As far as I can remember we were in London for about ten weeks or so and were then told that we were going back to Yorkshire for a rest. This meant another interminable rail journey and this time our progress was halted in Nottinghamshire and we detrained to spend the night in a disused mill in Long Buckby. Hard lying again and we found out in the morning that the reason for the delay was that during the night Sheffield was suffering what turned out to be it’s severest blitz of the War. When we did get to Sheffield it was not for a rest but to take possession of a gunsite in the grounds of a large school. It was a new site and we were to occupy a cluster of newly built wooden huts. This would have been fine were it not for the fact that they were constructed of new timber and as they were unlined it was possible to see daylight through the cracks in the walls. Add to that the fact that there were no beds, the floors were made of corporation paving flags upon which we slept with the customary three blankets and a groundsheet; and it really was very cold. To cap it all the powers that be decided it was time for us to have smallpox vaccination and inoculation against tetanus and typhoid. We were given it all in one arm and I shall never forget the following night lying on the cold, hard floor and feeling so ill.
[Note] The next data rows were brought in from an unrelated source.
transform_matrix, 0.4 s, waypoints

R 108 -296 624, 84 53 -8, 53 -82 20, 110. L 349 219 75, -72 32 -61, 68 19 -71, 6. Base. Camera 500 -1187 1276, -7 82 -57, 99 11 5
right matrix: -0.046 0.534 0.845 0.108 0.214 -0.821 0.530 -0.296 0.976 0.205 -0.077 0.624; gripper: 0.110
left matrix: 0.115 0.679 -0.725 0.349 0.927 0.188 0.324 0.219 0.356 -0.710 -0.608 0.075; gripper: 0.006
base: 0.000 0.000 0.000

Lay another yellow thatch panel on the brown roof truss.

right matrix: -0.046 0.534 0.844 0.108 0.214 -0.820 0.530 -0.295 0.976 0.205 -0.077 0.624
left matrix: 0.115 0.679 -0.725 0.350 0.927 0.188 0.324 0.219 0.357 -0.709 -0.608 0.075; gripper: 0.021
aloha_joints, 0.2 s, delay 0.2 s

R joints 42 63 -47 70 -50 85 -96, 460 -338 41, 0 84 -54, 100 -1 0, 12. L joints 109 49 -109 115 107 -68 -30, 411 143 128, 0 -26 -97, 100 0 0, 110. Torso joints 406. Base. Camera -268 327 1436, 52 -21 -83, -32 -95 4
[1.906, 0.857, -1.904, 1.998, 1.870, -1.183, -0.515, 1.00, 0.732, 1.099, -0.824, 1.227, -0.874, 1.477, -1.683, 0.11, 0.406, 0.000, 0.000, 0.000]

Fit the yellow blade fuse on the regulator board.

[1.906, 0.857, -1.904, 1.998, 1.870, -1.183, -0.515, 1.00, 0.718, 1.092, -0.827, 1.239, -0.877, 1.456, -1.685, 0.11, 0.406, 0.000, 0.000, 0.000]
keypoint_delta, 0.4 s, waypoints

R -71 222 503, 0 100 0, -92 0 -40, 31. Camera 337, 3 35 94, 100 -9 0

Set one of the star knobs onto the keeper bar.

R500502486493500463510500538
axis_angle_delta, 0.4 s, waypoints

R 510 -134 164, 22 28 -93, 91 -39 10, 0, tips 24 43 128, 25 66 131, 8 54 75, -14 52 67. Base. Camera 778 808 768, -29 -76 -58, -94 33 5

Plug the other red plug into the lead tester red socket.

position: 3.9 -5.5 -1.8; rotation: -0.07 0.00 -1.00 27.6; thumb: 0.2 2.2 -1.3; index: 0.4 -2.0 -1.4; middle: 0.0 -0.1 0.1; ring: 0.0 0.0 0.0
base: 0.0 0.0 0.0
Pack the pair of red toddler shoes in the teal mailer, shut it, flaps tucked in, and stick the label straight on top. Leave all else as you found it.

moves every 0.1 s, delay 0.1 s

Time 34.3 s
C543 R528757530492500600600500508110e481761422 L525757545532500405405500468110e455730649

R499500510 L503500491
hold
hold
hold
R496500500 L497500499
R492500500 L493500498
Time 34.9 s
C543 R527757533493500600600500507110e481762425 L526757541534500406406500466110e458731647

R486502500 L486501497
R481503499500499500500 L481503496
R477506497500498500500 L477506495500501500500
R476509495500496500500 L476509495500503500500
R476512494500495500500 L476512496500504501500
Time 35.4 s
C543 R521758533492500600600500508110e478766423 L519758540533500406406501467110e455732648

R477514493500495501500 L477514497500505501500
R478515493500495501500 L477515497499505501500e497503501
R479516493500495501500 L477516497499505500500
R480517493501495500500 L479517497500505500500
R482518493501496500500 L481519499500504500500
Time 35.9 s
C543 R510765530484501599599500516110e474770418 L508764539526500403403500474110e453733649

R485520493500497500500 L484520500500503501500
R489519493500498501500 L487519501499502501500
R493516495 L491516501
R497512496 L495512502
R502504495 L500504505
The Sheffield blitz, whilst not being as severe as that of Coventry a few weeks earlier, nevertheless took out the whole of the central shopping district, the Moor, and when I used to go to Sheffield for meetings in the sixties, some twenty years later, there was still a row of temporary single storied shops. There was a follow up raid a couple of nights after we got settled in but not nearly as bad as the first one.
We went to two Heavy Anti Aircraft practice camps whilst I was in Britain. These were understandably sited on a remote part of the coast so that we fired out to sea and the of the two I visited, the first was on the Isle of Whithorn, almost on the outer extremity of the northern shore of the Solway Firth, and a more desolate spot it is hard to imagine. At least it was then! The other was at Weybourne, near Sheringham on the north coast of East Anglia and I remember this better for two reasons. Firstly it was my first experience of seeing military rockets fired. They were mounted on rails and were at the very experimental stage so that many of them proceeded to turn head over heels almost as soon as they became airborne. They became much more sophisticated but I never saw them fired in anger. The other reason that I remember Weybourne is that it was from there that I went to O.C.T.U. There were two O.C.T.U.s for aspiring anti-aircraft gunners; one at Shrivenham in Wiltshire and the other at Llandrindod Wells in what was then Radnorshire (now Powys), and I was posted to the latter. I won’t dwell on how long it took me to get from the east coast to mid-Wales!